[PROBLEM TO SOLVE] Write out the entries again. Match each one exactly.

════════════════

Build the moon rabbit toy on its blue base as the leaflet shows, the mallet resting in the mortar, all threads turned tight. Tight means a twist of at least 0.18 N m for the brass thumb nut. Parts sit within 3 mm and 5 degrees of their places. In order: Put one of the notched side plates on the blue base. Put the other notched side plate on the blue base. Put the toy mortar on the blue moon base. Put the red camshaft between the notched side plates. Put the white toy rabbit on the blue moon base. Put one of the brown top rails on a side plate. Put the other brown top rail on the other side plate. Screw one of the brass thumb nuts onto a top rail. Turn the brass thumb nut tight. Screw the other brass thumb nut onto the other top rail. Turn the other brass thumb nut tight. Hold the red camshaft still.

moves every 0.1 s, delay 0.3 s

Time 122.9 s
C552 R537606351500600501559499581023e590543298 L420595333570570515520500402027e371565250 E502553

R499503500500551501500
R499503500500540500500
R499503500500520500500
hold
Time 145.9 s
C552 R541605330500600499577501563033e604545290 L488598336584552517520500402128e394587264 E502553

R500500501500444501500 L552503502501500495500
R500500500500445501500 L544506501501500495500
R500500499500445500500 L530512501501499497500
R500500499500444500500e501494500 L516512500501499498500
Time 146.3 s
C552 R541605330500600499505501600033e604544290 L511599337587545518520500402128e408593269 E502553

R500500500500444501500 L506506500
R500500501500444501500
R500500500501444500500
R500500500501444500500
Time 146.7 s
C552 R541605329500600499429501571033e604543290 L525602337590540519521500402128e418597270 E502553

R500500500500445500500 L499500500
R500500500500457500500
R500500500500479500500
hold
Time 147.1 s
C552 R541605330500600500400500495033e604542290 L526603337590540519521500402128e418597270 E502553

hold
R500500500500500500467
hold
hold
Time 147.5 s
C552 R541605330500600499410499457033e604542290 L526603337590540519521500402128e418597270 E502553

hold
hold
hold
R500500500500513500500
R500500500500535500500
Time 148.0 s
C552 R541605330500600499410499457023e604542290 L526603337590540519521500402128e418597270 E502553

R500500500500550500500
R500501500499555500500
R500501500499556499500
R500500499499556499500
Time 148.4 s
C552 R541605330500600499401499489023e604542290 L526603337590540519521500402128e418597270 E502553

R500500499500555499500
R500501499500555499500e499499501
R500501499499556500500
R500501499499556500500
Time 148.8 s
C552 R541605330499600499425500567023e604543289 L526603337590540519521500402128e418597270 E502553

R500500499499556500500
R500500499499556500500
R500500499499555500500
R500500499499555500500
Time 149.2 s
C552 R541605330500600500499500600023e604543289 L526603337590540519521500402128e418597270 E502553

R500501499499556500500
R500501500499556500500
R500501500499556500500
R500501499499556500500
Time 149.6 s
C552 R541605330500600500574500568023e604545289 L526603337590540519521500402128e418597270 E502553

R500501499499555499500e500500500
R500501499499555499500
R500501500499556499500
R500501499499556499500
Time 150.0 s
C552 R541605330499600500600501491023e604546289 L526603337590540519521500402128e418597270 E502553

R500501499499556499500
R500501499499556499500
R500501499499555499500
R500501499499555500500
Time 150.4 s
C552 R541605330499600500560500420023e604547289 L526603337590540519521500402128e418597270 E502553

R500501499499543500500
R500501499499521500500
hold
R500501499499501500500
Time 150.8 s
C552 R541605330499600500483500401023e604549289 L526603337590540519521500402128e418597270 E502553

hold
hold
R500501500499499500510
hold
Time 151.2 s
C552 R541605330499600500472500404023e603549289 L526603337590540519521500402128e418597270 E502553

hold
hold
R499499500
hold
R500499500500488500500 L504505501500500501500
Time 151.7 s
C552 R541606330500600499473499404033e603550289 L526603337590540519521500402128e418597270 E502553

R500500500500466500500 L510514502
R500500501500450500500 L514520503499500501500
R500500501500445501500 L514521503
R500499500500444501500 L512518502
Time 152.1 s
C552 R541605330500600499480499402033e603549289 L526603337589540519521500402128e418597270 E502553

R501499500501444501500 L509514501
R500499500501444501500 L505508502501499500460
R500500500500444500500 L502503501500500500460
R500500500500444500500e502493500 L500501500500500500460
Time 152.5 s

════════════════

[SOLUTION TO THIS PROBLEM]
Build the moon rabbit toy on its blue base as the leaflet shows, the mallet resting in the mortar, all threads turned tight. Tight means a twist of at least 0.18 N m for the brass thumb nut. Parts sit within 3 mm and 5 degrees of their places. In order: Put one of the notched side plates on the blue base. Put the other notched side plate on the blue base. Put the toy mortar on the blue moon base. Put the red camshaft between the notched side plates. Put the white toy rabbit on the blue moon base. Put one of the brown top rails on a side plate. Put the other brown top rail on the other side plate. Screw one of the brass thumb nuts onto a top rail. Turn the brass thumb nut tight. Screw the other brass thumb nut onto the other top rail. Turn the other brass thumb nut tight. Hold the red camshaft still.

moves every 0.1 s, delay 0.3 s

Time 122.9 s
C552 R537606351500600501559499581023e590543298 L420595333570570515520500402027e371565250 E502553

R499503500500551501500
R499503500500540500500
R499503500500520500500
hold
Time 145.9 s
C552 R541605330500600499577501563033e604545290 L488598336584552517520500402128e394587264 E502553

R500500501500444501500 L552503502501500495500
R500500500500445501500 L544506501501500495500
R500500499500445500500 L530512501501499497500
R500500499500444500500e501494500 L516512500501499498500
Time 146.3 s
C552 R541605330500600499505501600033e604544290 L511599337587545518520500402128e408593269 E502553

R500500500500444501500 L506506500
R500500501500444501500
R500500500501444500500
R500500500501444500500
Time 146.7 s
C552 R541605329500600499429501571033e604543290 L525602337590540519521500402128e418597270 E502553

R500500500500445500500 L499500500
R500500500500457500500
R500500500500479500500
hold
Time 147.1 s
C552 R541605330500600500400500495033e604542290 L526603337590540519521500402128e418597270 E502553

hold
R500500500500500500467
hold
hold
Time 147.5 s
C552 R541605330500600499410499457033e604542290 L526603337590540519521500402128e418597270 E502553

hold
hold
hold
R500500500500513500500
R500500500500535500500
Time 148.0 s
C552 R541605330500600499410499457023e604542290 L526603337590540519521500402128e418597270 E502553

R500500500500550500500
R500501500499555500500
R500501500499556499500
R500500499499556499500
Time 148.4 s
C552 R541605330500600499401499489023e604542290 L526603337590540519521500402128e418597270 E502553

R500500499500555499500
R500501499500555499500e499499501
R500501499499556500500
R500501499499556500500
Time 148.8 s
C552 R541605330499600499425500567023e604543289 L526603337590540519521500402128e418597270 E502553

R500500499499556500500
R500500499499556500500
R500500499499555500500
R500500499499555500500
Time 149.2 s
C552 R541605330500600500499500600023e604543289 L526603337590540519521500402128e418597270 E502553

R500501499499556500500
R500501500499556500500
R500501500499556500500
R500501499499556500500
Time 149.6 s
C552 R541605330500600500574500568023e604545289 L526603337590540519521500402128e418597270 E502553

R500501499499555499500e500500500
R500501499499555499500
R500501500499556499500
R500501499499556499500
Time 150.0 s
C552 R541605330499600500600501491023e604546289 L526603337590540519521500402128e418597270 E502553

R500501499499556499500
R500501499499556499500
R500501499499555499500
R500501499499555500500
Time 150.4 s
C552 R541605330499600500560500420023e604547289 L526603337590540519521500402128e418597270 E502553

R500501499499543500500
R500501499499521500500
hold
R500501499499501500500
Time 150.8 s
C552 R541605330499600500483500401023e604549289 L526603337590540519521500402128e418597270 E502553

hold
hold
R500501500499499500510
hold
Time 151.2 s
C552 R541605330499600500472500404023e603549289 L526603337590540519521500402128e418597270 E502553

hold
hold
R499499500
hold
R500499500500488500500 L504505501500500501500
Time 151.7 s
C552 R541606330500600499473499404033e603550289 L526603337590540519521500402128e418597270 E502553

R500500500500466500500 L510514502
R500500501500450500500 L514520503499500501500
R500500501500445501500 L514521503
R500499500500444501500 L512518502
Time 152.1 s
C552 R541605330500600499480499402033e603549289 L526603337589540519521500402128e418597270 E502553

R501499500501444501500 L509514501
R500499500501444501500 L505508502501499500460
R500500500500444500500 L502503501500500500460
R500500500500444500500e502493500 L500501500500500500460
Time 152.5 s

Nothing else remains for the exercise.